Many of the theories of mental health that have been developed in psychology and psychiatry come from western culture – mainly from North American and European countries. However, the more recent study of mental health across cultures has shown that it is not the same everywhere. As globalization takes over and as each country become increasingly connected and diverse, it is important to understand this and adapt our diagnosis and treatment methods to a multicultural world. Applying a universal template to deal with these illnesses is not only ineffective, but also counterproductive. Two important reasons can help us understand why.
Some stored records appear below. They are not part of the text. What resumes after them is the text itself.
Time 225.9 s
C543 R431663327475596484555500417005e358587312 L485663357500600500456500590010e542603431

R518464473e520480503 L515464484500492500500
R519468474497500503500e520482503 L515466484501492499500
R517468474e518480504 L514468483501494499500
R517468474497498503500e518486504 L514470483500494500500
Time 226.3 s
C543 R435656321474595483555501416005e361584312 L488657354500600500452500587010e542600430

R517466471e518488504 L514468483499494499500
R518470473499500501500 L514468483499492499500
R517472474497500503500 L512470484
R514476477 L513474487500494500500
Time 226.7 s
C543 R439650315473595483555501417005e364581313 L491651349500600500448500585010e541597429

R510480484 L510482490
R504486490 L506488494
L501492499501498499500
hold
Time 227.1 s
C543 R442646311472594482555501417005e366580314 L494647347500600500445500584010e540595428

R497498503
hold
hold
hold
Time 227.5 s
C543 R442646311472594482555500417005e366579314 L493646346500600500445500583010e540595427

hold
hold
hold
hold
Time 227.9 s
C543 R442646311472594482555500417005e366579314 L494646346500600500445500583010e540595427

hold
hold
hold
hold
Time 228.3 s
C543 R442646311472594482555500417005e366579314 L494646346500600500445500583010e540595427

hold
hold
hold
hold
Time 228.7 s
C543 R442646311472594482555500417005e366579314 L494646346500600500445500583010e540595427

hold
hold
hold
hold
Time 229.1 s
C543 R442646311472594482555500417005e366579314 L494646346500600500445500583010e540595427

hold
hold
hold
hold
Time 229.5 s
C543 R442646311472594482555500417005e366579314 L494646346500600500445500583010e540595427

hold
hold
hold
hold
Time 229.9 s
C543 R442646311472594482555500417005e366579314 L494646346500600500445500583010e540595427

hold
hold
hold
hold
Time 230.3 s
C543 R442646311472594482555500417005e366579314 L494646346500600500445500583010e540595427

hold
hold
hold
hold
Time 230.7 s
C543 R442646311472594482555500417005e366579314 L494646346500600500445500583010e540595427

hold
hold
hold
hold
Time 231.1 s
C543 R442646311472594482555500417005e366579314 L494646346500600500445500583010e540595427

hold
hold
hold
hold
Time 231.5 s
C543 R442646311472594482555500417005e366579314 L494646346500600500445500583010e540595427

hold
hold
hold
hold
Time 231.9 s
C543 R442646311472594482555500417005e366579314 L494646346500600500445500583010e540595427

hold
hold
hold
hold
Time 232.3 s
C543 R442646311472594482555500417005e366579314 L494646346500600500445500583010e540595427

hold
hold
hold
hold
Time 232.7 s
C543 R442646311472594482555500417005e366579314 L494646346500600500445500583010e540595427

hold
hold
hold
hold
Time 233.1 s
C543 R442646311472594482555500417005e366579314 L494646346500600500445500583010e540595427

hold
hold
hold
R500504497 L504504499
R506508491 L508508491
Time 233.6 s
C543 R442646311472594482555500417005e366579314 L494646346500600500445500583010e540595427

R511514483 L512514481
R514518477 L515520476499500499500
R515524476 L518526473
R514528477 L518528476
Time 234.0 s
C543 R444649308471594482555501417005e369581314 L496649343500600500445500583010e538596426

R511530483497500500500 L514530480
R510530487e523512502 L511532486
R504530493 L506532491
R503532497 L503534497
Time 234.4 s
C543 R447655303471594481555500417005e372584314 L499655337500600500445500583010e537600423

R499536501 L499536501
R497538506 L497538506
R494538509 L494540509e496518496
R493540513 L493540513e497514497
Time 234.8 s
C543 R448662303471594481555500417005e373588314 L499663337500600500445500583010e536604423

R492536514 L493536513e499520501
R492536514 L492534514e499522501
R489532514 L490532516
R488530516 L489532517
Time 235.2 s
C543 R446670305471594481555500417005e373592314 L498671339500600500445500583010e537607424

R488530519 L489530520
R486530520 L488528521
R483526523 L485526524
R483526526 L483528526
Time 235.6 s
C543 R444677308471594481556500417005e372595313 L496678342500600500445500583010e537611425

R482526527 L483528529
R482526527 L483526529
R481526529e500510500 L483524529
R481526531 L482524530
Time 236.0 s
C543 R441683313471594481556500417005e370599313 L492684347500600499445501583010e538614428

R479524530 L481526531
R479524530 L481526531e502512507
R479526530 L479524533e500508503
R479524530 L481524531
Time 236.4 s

First, mental illnesses vary in prevalence and symptoms around the world. For example, the widely known major depressive disorder (MDD) is less frequently diagnosed in other countries, particularly in China (though it remains unclear if this is a difference in actual prevalence or in official diagnosis). Some countries have even higher rates of depression than we normally see in countries like the United States and Canada. This raises the question of how a specific culture influences a disorder’s cause and diagnosis. Furthermore, MDD manifests through different symptoms across cultures. For example, somatization – the expression of symptoms through physical ills such as tiredness, headaches, and poor appetite – is more common in East Asian countries. Conversely, in the West, symptoms are more often psychological, such as an inability to experience pleasure, and depressed mood.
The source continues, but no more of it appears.